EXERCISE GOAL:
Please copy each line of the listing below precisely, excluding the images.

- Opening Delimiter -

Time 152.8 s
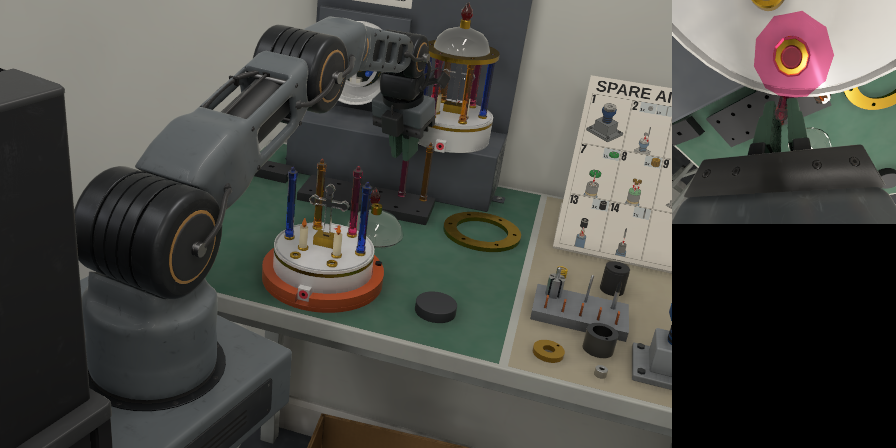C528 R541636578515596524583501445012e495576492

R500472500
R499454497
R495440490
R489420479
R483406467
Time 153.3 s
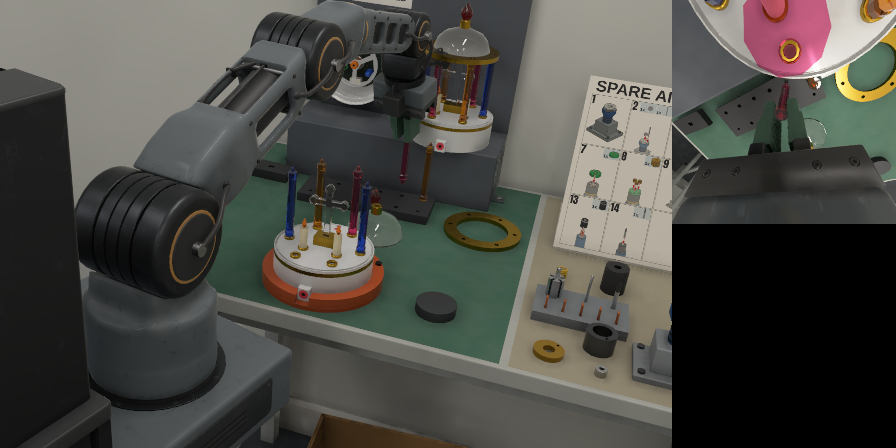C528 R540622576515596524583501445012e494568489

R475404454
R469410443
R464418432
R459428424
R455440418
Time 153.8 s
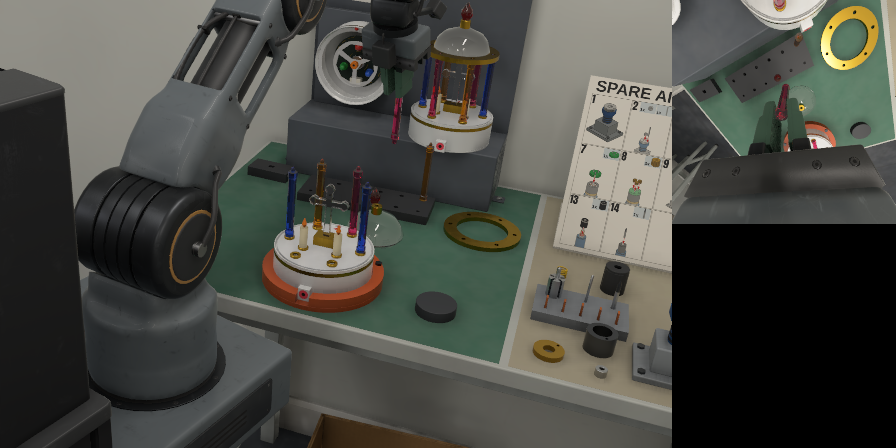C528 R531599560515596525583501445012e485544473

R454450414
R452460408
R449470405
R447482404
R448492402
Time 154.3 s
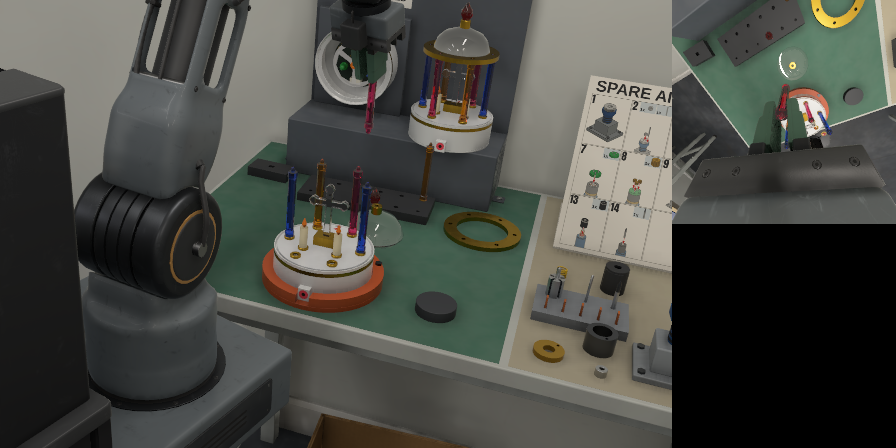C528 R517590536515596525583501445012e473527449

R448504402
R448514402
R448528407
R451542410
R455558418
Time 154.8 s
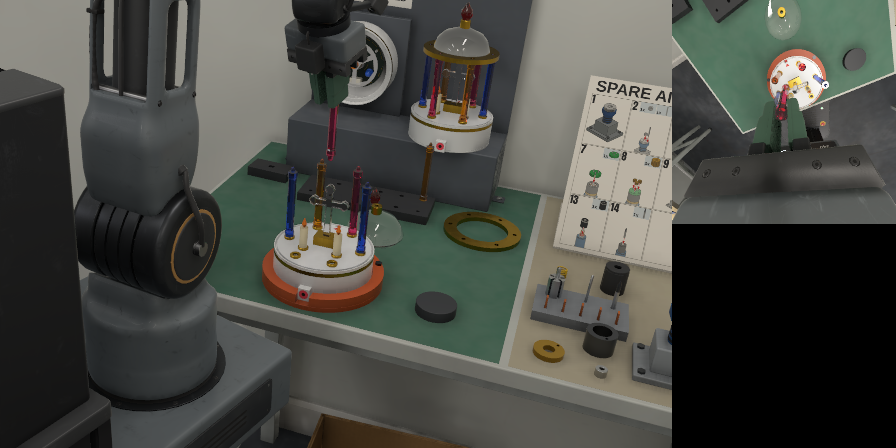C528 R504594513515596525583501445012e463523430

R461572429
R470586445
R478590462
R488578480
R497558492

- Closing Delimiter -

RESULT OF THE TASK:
Time 152.8 s
C528 R541636578515596524583501445012e495576492

R500472500
R499454497
R495440490
R489420479
R483406467
Time 153.3 s
C528 R540622576515596524583501445012e494568489

R475404454
R469410443
R464418432
R459428424
R455440418
Time 153.8 s
C528 R531599560515596525583501445012e485544473

R454450414
R452460408
R449470405
R447482404
R448492402
Time 154.3 s
C528 R517590536515596525583501445012e473527449

R448504402
R448514402
R448528407
R451542410
R455558418
Time 154.8 s
C528 R504594513515596525583501445012e463523430

R461572429
R470586445
R478590462
R488578480
R497558492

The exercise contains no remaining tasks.